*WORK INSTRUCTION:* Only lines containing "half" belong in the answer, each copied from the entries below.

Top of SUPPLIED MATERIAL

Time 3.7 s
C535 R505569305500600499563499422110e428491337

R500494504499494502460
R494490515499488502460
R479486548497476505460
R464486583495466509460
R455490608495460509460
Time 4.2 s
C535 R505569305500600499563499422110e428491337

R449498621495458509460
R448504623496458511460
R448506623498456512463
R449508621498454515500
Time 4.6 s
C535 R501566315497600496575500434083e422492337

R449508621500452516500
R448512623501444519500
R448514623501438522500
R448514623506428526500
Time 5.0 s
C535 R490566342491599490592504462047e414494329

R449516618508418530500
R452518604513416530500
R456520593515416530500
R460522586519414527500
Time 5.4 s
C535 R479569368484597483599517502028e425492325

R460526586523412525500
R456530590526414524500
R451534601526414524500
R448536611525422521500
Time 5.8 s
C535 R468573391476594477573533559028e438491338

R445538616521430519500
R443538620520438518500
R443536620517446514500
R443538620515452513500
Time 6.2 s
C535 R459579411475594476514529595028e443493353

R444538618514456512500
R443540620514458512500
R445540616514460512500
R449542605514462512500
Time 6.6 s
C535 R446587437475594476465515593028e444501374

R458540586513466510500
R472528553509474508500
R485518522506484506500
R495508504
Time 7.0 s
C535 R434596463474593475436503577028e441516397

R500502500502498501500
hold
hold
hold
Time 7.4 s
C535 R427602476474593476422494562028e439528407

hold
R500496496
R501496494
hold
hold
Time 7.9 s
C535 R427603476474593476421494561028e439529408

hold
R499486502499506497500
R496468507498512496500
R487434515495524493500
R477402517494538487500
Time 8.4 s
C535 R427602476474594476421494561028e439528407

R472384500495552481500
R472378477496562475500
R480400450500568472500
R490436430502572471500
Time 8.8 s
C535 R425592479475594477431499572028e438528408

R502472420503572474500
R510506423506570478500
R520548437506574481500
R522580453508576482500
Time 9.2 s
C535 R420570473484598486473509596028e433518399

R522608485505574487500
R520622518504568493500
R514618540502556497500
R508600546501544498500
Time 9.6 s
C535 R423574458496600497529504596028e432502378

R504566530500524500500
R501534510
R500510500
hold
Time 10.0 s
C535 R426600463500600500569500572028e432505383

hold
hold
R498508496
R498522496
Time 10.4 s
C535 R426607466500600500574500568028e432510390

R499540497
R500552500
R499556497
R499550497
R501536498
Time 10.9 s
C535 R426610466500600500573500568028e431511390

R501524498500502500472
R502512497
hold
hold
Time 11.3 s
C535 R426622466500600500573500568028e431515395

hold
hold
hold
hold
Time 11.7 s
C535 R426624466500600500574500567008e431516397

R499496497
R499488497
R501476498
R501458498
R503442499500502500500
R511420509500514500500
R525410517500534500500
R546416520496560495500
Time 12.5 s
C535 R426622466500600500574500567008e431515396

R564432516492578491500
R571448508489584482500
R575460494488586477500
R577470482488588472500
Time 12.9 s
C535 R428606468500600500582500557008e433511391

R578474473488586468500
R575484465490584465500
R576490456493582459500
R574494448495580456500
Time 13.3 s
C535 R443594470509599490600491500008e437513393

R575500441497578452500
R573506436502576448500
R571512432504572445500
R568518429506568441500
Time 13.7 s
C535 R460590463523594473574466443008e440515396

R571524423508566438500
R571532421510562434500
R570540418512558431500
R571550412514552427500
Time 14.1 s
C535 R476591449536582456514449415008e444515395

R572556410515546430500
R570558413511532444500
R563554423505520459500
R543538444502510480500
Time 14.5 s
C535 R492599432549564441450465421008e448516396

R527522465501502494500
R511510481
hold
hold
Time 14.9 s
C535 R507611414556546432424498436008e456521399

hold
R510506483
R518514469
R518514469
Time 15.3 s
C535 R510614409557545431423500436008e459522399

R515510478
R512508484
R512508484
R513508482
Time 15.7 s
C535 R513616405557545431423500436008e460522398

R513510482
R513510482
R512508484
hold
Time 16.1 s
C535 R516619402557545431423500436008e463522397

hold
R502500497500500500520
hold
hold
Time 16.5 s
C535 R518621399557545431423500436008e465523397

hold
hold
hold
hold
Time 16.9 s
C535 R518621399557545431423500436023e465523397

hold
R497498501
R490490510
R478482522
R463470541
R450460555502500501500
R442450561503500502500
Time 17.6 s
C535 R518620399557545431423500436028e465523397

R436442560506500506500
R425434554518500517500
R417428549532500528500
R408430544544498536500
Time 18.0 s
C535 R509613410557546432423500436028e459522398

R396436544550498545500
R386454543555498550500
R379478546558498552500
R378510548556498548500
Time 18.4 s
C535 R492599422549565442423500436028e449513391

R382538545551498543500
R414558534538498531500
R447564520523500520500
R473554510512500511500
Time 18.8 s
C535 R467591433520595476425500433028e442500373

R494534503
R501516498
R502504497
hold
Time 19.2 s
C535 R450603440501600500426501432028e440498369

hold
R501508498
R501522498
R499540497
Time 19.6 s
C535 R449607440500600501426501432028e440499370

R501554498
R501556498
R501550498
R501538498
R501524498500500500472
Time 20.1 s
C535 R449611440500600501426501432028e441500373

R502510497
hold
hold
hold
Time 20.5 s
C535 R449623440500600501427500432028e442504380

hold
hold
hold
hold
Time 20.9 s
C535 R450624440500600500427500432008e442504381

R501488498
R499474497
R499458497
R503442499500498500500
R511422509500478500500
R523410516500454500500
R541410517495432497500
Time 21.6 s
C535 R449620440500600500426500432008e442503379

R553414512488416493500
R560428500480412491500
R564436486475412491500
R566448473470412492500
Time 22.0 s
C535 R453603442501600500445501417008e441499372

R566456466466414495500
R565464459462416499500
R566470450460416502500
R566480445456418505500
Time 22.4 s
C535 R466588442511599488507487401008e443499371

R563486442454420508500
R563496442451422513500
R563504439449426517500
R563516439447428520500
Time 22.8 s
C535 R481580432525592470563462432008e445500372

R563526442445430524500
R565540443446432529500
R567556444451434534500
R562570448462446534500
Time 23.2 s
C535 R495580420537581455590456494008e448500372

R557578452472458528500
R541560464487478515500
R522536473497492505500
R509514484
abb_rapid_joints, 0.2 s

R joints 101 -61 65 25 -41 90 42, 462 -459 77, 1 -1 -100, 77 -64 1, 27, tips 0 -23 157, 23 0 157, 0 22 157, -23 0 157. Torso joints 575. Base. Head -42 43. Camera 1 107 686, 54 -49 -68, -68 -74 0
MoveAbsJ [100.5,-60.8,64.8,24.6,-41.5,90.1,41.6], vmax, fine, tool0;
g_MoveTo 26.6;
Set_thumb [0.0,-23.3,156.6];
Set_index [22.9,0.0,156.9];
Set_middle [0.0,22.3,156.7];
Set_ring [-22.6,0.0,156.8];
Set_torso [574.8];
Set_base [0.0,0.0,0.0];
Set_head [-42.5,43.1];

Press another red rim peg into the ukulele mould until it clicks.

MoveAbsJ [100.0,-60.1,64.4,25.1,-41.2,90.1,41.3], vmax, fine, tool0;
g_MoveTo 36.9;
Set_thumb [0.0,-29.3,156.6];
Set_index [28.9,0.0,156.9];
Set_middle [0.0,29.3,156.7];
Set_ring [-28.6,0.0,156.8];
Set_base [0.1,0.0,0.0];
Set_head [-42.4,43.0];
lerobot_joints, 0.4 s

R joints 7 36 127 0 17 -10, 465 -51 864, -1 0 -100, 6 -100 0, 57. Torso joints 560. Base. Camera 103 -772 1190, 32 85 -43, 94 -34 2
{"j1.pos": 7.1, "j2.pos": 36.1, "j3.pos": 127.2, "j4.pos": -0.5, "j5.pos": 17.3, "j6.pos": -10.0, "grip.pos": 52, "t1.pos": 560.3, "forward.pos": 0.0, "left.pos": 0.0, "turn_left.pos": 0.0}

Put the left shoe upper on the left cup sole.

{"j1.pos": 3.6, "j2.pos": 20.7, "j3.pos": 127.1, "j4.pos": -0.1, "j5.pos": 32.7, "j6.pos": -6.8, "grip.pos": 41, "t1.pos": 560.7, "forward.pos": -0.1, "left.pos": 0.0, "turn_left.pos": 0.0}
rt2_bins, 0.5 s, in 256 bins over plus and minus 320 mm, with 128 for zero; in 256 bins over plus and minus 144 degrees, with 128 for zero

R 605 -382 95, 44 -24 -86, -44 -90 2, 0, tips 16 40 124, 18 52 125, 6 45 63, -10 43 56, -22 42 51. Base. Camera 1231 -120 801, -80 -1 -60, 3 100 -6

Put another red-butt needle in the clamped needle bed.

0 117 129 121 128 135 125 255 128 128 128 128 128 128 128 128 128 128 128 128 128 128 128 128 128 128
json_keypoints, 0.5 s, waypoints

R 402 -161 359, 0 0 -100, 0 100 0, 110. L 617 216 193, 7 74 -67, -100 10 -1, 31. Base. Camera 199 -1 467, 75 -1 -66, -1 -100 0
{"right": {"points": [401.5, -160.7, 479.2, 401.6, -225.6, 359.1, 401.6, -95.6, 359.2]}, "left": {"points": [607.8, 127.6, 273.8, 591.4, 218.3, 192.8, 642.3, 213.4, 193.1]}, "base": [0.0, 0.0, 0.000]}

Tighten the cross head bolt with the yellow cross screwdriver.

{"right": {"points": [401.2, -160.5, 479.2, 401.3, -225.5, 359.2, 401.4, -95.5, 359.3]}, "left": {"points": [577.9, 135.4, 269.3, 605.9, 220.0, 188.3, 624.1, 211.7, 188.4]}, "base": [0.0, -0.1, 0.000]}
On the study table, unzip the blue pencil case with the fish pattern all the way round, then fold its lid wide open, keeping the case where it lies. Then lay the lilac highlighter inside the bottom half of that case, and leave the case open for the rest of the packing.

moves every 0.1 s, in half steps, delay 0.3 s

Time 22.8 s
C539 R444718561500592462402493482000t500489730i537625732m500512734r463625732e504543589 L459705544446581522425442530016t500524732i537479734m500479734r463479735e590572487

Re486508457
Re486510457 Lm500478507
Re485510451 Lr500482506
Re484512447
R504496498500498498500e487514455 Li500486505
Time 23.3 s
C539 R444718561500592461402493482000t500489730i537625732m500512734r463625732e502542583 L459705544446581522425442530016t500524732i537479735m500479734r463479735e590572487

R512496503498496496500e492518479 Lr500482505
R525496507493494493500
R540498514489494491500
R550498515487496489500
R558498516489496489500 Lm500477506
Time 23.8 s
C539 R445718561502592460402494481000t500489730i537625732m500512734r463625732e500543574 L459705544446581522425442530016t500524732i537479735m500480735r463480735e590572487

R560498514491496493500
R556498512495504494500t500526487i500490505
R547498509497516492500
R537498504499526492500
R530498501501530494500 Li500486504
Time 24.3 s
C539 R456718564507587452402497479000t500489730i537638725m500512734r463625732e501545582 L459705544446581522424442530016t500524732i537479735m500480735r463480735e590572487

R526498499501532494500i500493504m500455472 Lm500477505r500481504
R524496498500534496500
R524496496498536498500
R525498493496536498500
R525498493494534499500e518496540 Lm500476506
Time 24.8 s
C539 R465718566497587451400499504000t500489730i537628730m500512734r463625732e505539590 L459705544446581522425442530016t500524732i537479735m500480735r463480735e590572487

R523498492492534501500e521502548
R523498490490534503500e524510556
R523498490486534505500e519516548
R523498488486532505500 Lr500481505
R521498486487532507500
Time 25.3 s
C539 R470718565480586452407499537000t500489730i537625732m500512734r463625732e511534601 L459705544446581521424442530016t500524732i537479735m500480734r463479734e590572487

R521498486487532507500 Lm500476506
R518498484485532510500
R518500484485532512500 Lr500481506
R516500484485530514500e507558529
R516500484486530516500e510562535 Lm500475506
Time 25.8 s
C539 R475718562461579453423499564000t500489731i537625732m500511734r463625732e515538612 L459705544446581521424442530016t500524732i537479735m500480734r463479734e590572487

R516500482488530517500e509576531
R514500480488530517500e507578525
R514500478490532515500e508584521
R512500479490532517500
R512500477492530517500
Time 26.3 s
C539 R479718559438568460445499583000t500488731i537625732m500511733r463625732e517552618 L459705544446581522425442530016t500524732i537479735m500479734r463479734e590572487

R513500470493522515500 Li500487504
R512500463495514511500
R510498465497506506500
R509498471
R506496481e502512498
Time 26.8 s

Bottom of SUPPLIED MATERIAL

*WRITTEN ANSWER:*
On the study table, unzip the blue pencil case with the fish pattern all the way round, then fold its lid wide open, keeping the case where it lies. Then lay the lilac highlighter inside the bottom half of that case, and leave the case open for the rest of the packing.
moves every 0.1 s, in half steps, delay 0.3 s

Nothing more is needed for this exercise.